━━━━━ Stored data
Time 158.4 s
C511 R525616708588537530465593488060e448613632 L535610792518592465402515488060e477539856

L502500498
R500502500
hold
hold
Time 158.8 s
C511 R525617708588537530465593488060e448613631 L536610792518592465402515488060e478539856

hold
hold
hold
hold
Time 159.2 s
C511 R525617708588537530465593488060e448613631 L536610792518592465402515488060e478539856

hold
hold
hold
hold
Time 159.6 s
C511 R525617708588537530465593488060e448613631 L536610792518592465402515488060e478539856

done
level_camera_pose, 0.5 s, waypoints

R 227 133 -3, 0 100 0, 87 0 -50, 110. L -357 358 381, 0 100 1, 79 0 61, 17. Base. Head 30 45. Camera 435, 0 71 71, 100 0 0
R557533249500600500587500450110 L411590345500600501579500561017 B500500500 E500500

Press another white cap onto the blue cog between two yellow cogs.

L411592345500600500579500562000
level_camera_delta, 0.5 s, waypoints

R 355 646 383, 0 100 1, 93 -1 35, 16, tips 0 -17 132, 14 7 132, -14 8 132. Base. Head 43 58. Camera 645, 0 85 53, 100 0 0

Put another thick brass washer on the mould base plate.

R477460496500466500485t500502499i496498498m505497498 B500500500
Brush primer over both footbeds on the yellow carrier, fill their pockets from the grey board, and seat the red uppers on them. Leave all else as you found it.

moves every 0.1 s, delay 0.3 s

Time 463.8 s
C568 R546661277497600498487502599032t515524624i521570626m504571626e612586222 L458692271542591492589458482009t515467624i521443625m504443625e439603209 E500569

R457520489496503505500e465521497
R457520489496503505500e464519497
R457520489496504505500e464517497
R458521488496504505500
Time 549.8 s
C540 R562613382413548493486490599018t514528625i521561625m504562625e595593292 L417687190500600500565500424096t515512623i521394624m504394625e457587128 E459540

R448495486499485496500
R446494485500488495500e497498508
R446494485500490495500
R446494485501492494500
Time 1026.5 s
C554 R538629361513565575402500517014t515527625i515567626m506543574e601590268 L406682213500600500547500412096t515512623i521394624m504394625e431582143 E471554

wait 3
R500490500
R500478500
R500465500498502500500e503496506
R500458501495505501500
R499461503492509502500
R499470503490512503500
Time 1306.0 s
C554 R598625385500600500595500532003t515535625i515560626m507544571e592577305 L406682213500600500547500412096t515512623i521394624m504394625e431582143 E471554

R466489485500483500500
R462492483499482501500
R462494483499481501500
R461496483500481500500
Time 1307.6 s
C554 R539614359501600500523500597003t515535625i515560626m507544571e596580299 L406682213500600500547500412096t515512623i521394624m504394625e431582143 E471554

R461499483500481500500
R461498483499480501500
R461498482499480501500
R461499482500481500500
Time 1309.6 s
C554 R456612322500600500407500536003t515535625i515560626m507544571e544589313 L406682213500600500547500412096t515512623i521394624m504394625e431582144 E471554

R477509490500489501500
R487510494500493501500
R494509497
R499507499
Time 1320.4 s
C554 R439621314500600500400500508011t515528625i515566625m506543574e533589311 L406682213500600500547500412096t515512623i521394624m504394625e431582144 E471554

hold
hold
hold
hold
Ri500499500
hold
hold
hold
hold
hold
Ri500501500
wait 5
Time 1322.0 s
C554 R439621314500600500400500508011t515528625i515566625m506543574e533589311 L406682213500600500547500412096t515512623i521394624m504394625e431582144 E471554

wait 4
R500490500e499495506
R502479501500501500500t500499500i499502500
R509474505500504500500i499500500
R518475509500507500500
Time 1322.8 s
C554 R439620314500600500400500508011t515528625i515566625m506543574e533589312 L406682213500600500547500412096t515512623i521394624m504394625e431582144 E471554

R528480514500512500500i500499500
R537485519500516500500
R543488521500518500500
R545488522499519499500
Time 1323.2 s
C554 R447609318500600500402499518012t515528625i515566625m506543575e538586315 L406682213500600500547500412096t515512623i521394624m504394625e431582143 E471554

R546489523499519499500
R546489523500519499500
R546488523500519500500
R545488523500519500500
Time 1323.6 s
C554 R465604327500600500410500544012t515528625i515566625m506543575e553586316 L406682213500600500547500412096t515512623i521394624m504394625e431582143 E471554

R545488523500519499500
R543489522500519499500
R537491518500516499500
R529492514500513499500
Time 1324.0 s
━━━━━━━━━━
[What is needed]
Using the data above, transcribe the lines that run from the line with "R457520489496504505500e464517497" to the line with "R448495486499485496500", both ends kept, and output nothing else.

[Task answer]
R457520489496504505500e464517497
R458521488496504505500
Time 549.8 s
C540 R562613382413548493486490599018t514528625i521561625m504562625e595593292 L417687190500600500565500424096t515512623i521394624m504394625e457587128 E459540

R448495486499485496500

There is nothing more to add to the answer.